Semantic Visual Simultaneous Localization and Mapping: A Survey

Kaiqi Chen,Jianhua Zhang,Jialing Liu,Qiyi Tong,Ruyu Liu,Shengyong Chen
DOI: https://doi.org/10.48550/arXiv.2209.06428
2022-09-14
Abstract:Visual Simultaneous Localization and Mapping (vSLAM) has achieved great progress in the computer vision and robotics communities, and has been successfully used in many fields such as autonomous robot navigation and AR/VR. However, vSLAM cannot achieve good localization in dynamic and complex environments. Numerous publications have reported that, by combining with the semantic information with vSLAM, the semantic vSLAM systems have the capability of solving the above problems in recent years.
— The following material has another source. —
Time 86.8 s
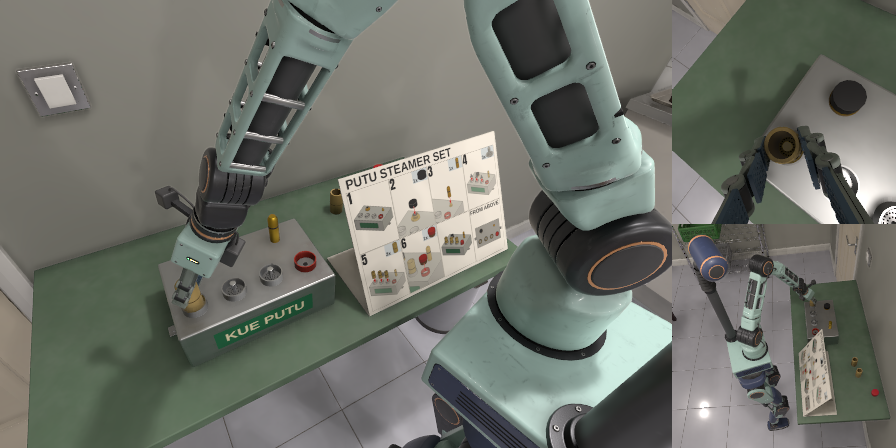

Nevertheless, there is no comprehensive survey about semantic vSLAM. To fill the gap, this paper first reviews the development of semantic vSLAM, explicitly focusing on its strengths and differences. Secondly, we explore three main issues of semantic vSLAM: the extraction and association of semantic information, the application of semantic information, and the advantages of semantic vSLAM. Then, we collect and analyze the current state-of-the-art SLAM datasets which have been widely used in semantic vSLAM systems. Finally, we discuss future directions that will provide a blueprint for the future development of semantic vSLAM.
Computer Vision and Pattern Recognition
What problem does this paper attempt to address?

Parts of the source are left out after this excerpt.